DCI Closes Embakasi Company for Harbouring Foreigners


Detectives from the Directorate of Criminal Investigations (DCI) on Wednesday shut down a company in Embakasi, Nairobi over suspected illegal operations.

Embakasi’s commanding officer, who was leading the operations, confirmed that the police received a tipoff from the public who complained that the company was emitting dangerous chemicals into the air, posing a safety hazard.

The detectives, in the company of the county government officials, visited the company located in the Kiang’ombe area to establish the facts and get to the bottom of the matter.

During the operation, the police found out that the company deals in recycling and the collection of used electronics parts, mainly motherboards.

A police station in Kenya in a photo dated 2021

Photo

NPS

Detectives also established that the company was harbouring foreigners inside, which led to questions on what was the motive behind hosting them there.

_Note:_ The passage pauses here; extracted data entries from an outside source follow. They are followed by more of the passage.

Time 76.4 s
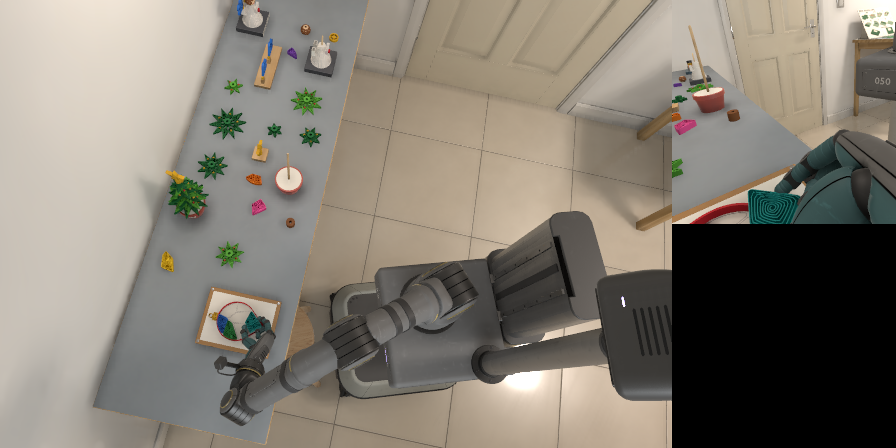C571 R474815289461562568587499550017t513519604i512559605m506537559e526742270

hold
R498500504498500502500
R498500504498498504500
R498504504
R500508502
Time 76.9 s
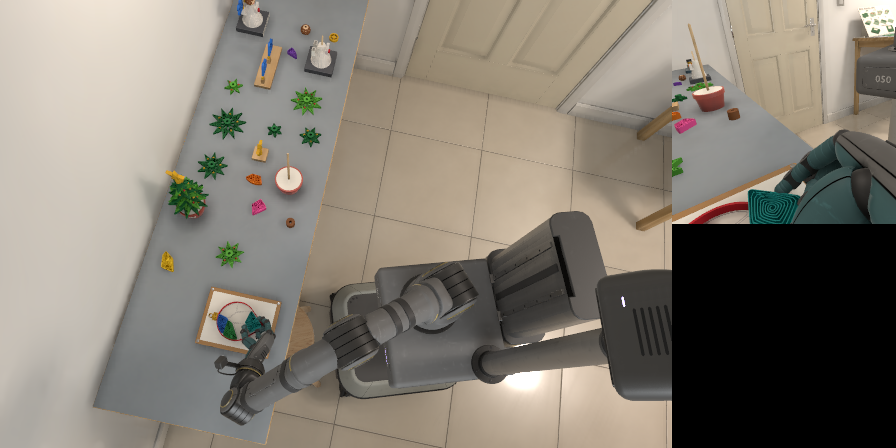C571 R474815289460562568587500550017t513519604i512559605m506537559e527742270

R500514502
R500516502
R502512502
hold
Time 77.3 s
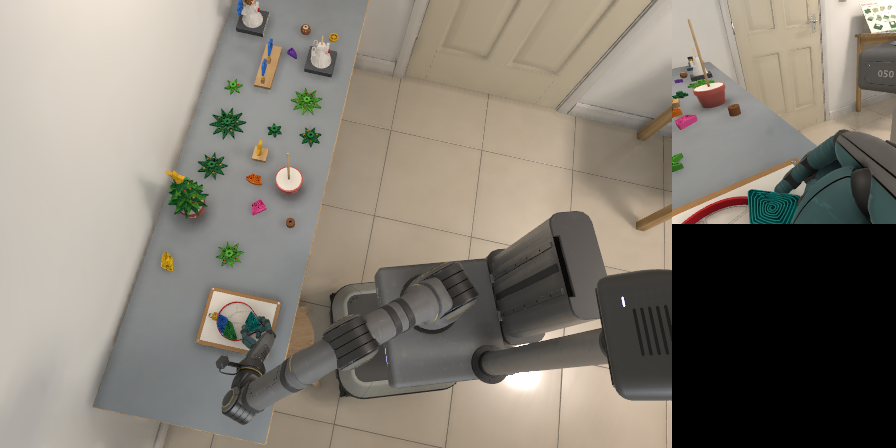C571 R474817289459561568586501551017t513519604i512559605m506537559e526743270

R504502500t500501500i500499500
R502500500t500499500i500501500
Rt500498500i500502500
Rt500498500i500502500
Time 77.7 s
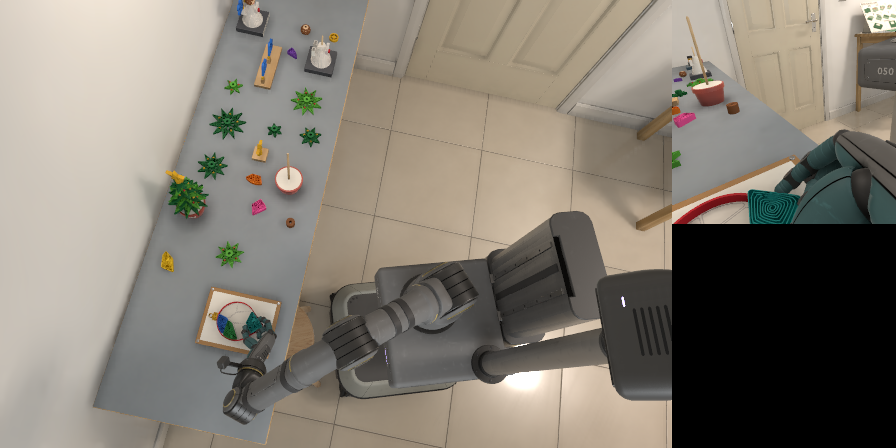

“We issued a notice to the company on things they’re supposed to comply with. I gave them 14 days to comply among them some foreigners residing in this facility and according to the law, this is an industrial hub and not a residential area,” George Akenda, the Public Health Officer for Embakasi East Sub-County, told the press. 

“The notice expired and as usual I will do a statement and forward it to the city court.”

Further, police officers privy to the matter explained that they were in possession of the company’s documents in order to ascertain their authenticity.

Police officers are also seeking to determine whether the company is using its business premises as a front to enable it to conduct clandestine activities behind the scenes.

“According to the reports we have seen, this company is dealing with recycling and collection of used parts of mobile phones mainly motherboards.

“So acting on intelligence reports, we managed to visit this place and we have moved around and seen what is inside. It will be subject to investigations.”

According to the police, the company’s owner defended the operations, explaining that she runs a legitimate business. She added that the documents are genuine and not questionable as claimed by the police.

“The motherboards are in large quantities and I understand the company has been in operation for 6 months and according to her, they are doing a genuine business,” the officer added.

“If we find out that these motherboards are from phones stolen from the public, we will take action.”

Police officers walking along Kenyatta Avenue in June 2022.